You know why they call deviled eggs “DEVIL”ed eggs? Because when you go to peel a hardboiled egg, Satan practically shows up right there in your damn kitchen. I know this, because at no other time, do I cook something and use more profanity, violent motions, or show more frustration than when trying to peel a bunch of damn hard-boiled eggs!
Oh trust me, I’ve tried all the tips and tricks offered by esteemed chefs, cooking networks, and even the most Southern grandma I could find, all to learn how to make the de-shelling process a little more hassle-free, but to no avail.
I used different cooking methods, fiddled around with different lengths of cooking times, used old eggs, new eggs, fresh eggs from my girlfriend’s backyard chickens, and even all the free-range, grain-fed, non-GMO, “these damn hens are the happiest sisters on the block, and no egg they produce is defective, and that’s why this dozen costs $7.99” kind of eggs but still.
And now Easter is right around the corner, and my kids are already begging me to color and dye eggs with them (and then make all the hard-boiled egg things because I hate wasting food), and I just cannot. While I used to walk by the already-boiled and peeled hard-boiled eggs in the grocery store and think, “What lazy woman needs to actually buy hard-boiled eggs? I mean, can she not boil water?” now I make sure nobody is looking while I reach down and grab a bag.
See, I’m one of those bonkers “I have discovered heaven, and it exists in my Instant Pot“ kind of women.
Yes, I drank the Kool-Aid and bought one of those suckers with dreams of 15-minute pulled pork sandwiches and 30-minute fall-off-the-bone pot roast. And let’s just say my dinner dreams have yet to be quashed. Everything I cook in that magical steaming (exactly what is going on in there?) pot comes out perfect. And I don’t even worry anymore that it’s gonna explode on my kitchen counter, taking out my eyeball and singeing my gray hairs while I stand over it. I’m pretty sure at this point I’m prepared enough to be the personal poster person of pressure cooking.
And then things got even freakin’ better.
Did you know you can boil eggs in your Instant Pot in like five minutes? And bonus: The shells practically fall off by themselves while peeling?
Just this one Instant Pot feat alone makes this countertop appliance worth every damn egg-stravagant penny.
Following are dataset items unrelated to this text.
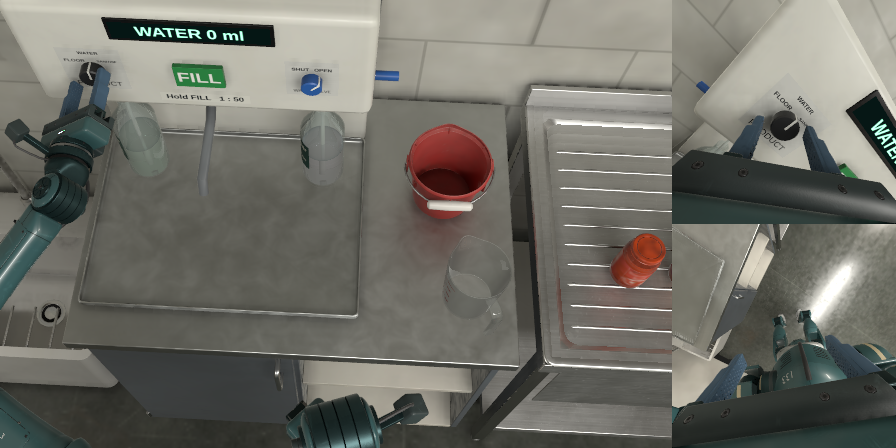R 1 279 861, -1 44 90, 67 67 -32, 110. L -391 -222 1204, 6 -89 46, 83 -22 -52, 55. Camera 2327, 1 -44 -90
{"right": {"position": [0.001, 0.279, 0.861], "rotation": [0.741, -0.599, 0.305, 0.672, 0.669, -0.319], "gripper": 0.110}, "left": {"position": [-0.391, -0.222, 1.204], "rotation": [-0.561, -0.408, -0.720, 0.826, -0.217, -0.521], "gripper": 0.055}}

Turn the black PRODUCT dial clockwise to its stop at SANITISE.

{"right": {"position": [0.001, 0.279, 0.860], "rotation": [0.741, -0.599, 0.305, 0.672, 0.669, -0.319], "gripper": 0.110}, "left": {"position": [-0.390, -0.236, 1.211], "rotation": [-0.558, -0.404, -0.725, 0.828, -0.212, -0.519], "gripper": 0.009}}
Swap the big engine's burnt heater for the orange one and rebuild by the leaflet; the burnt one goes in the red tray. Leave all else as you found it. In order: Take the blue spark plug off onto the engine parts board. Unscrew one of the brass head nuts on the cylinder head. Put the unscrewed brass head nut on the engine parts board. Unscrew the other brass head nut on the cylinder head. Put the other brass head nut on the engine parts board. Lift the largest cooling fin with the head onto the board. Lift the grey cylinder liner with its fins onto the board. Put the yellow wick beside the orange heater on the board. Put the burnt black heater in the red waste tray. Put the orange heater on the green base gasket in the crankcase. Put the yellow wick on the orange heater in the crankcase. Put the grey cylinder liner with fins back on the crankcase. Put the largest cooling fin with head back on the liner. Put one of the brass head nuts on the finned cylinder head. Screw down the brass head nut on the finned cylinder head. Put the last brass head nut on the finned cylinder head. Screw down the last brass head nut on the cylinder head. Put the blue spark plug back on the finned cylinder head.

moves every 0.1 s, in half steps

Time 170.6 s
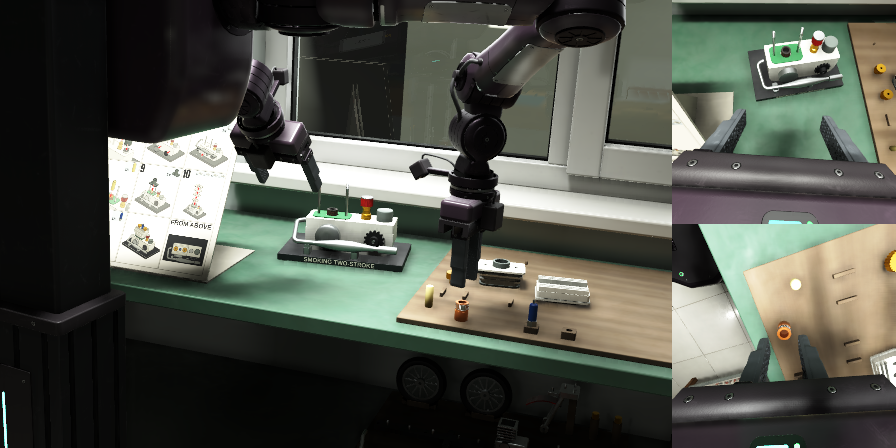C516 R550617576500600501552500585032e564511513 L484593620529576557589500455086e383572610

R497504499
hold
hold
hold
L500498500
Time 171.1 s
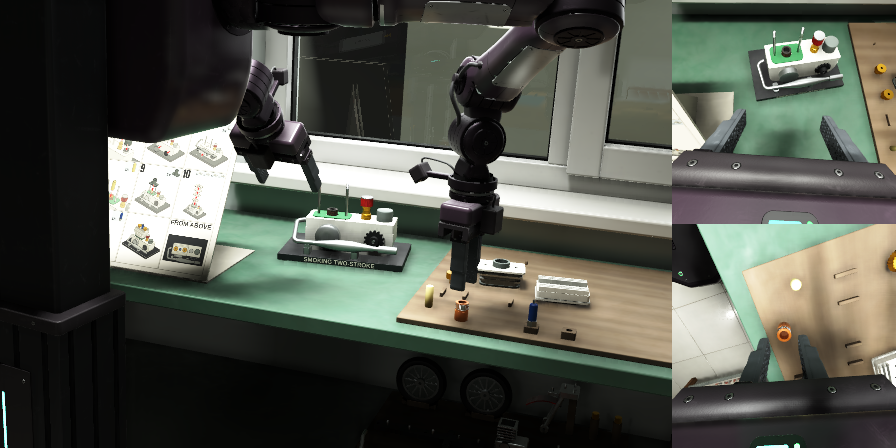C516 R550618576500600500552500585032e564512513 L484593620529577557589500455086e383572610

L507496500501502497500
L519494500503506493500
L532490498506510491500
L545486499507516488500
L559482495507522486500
My “PLEEEEZE Mom, can we dye Easter eggs soon” begging kids have no idea what’s in store for them, because mama hit Costco yesterday, leaving with four-dozen eggs and a plan to dye those egg-cellent white beauties every color of the damn rainbow. And then I’m gonna take that 400-ounce jar of mayonnaise I bought, and we are gonna devil-egg some serious shit up in here! So suck it, Easter Bunny, ’cause this mama has got yo egg number.
How to hard-boil eggs in the Instant Pot.
Eggs (up to 10 at a time)
1 cup of water
Put your rack that came with your pot or a steamer basket in the pressure cooker. Add the water and the eggs. Make sure the water does not cover eggs. Lock lid in place, cook on “high pressure” for 5 minutes. Note: Test this out first with 1 or 2 eggs, as some people prefer a 6- or even 7-minute cycle. It all depends on what exactly you want the yolk to look like.
When the timer beeps, let the pressure release naturally for about 5 minutes. Then turn off the pressure cooker and do a quick pressure release. Immediately put eggs in an ice-cold-water bath to cool.
When cool, they are ready to be peeled or dyed! That’s it.
The time and amount of water is the same whether you are cooking 1 egg or 10.